Show Author's information Shan Zhang1Qinkai Jiang1Hao Li1Bin Cao1Jing Fan1( )
School of Computer Science and Technology, Zhejiang University of Technology, Hangzhou 310000, China

Abstract

Accurate and efficient urban traffic flow prediction can help drivers identify road traffic conditions in real-time, consequently helping them avoid congestion and accidents to a certain extent. However, the existing methods for real-time urban traffic flow prediction focus on improving the model prediction accuracy or efficiency while ignoring the training efficiency, which results in a prediction system that lacks the scalability to integrate real-time traffic flow into the training procedure.

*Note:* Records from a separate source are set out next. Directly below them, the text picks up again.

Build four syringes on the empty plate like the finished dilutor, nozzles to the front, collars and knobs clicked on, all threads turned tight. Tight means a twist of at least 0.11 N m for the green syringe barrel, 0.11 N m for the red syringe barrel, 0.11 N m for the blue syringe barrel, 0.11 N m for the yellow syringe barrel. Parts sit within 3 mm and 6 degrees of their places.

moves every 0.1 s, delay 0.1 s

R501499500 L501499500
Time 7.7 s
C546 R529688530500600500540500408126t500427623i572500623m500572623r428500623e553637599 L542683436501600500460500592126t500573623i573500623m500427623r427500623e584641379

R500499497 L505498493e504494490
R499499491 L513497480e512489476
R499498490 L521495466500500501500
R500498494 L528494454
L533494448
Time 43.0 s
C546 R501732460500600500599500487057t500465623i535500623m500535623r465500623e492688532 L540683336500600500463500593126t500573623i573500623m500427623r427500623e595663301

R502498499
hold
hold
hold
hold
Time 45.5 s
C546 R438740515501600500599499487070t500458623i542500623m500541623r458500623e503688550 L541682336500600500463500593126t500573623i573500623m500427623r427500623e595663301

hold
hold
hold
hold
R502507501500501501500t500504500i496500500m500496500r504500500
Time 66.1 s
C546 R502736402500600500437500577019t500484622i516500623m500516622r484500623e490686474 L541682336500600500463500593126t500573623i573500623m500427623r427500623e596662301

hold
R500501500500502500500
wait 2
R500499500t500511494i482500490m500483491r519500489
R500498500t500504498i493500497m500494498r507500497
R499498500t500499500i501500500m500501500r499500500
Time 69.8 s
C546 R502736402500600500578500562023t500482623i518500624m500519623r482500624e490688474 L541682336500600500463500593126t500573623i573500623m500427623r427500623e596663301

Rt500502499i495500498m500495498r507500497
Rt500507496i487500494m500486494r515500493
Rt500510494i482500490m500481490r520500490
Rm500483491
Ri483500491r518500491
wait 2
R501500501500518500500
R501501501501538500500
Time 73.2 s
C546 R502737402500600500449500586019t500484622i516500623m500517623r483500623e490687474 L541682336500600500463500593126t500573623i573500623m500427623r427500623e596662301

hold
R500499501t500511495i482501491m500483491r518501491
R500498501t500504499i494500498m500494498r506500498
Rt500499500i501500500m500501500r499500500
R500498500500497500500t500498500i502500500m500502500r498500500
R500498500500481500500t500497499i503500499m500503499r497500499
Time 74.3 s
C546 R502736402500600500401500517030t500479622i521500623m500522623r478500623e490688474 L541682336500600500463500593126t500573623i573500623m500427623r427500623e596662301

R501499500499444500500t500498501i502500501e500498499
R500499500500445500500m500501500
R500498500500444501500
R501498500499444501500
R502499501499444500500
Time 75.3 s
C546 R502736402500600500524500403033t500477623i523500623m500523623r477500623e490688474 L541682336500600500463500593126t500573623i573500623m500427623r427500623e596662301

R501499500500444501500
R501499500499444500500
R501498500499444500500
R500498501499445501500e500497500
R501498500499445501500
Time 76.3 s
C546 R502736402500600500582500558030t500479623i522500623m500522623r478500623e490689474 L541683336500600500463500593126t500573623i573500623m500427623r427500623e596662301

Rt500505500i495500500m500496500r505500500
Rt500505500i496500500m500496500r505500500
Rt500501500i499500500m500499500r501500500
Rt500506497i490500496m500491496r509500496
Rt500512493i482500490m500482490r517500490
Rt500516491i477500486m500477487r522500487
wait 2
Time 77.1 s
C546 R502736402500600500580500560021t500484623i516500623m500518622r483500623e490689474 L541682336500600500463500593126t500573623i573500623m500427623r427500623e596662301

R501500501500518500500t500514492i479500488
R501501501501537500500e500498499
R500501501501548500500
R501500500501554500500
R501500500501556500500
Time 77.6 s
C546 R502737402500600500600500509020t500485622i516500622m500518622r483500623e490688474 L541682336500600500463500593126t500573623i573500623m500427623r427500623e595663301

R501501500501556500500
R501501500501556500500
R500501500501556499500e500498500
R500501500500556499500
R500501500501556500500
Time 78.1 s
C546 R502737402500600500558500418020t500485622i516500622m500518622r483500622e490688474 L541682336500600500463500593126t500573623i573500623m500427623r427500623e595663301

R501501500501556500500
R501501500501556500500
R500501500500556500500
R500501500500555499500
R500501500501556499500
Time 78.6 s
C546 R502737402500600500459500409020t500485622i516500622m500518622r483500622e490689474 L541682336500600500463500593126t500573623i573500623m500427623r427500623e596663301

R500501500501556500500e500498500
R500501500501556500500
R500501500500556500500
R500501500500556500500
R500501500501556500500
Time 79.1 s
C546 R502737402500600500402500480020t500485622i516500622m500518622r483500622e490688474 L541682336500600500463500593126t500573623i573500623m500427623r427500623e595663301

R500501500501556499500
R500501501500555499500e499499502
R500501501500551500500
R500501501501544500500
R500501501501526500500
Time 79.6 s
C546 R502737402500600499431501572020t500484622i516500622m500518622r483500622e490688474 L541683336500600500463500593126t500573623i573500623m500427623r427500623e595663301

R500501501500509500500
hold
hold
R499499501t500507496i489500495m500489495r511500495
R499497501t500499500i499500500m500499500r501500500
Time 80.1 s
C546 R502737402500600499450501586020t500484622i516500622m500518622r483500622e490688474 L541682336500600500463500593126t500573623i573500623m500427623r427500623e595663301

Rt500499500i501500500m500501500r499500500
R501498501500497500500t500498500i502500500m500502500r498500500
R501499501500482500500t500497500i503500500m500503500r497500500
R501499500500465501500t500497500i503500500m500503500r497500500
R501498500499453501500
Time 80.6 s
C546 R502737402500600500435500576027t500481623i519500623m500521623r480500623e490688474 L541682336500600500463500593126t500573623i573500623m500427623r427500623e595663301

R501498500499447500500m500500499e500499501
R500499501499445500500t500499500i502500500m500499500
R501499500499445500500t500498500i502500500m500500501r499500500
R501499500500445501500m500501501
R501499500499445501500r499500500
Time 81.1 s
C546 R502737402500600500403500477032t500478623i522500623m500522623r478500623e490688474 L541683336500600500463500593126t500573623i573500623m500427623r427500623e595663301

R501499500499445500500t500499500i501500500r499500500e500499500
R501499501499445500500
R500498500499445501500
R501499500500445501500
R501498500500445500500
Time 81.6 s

To conduct accurate and real-time urban traffic flow prediction while considering the latest historical data and avoiding time-consuming online retraining, herein, we propose a scalable system for Predicting short-term URban traffic flow in real-time based on license Plate recognition data (PURP). First, to ensure prediction accuracy, PURP constructs the spatio-temporal contexts of traffic flow prediction from License Plate Recognition (LPR) data as effective characteristics. Subsequently, to utilize the recent data without retraining the model online, PURP uses the nonparametric method k-Nearest Neighbor (namely KNN) as the prediction framework because the KNN can efficiently identify the top-k most similar spatio-temporal contexts and make predictions based on these contexts without time-consuming model retraining online. The experimental results show that PURP retains strong prediction efficiency as the prediction period increases.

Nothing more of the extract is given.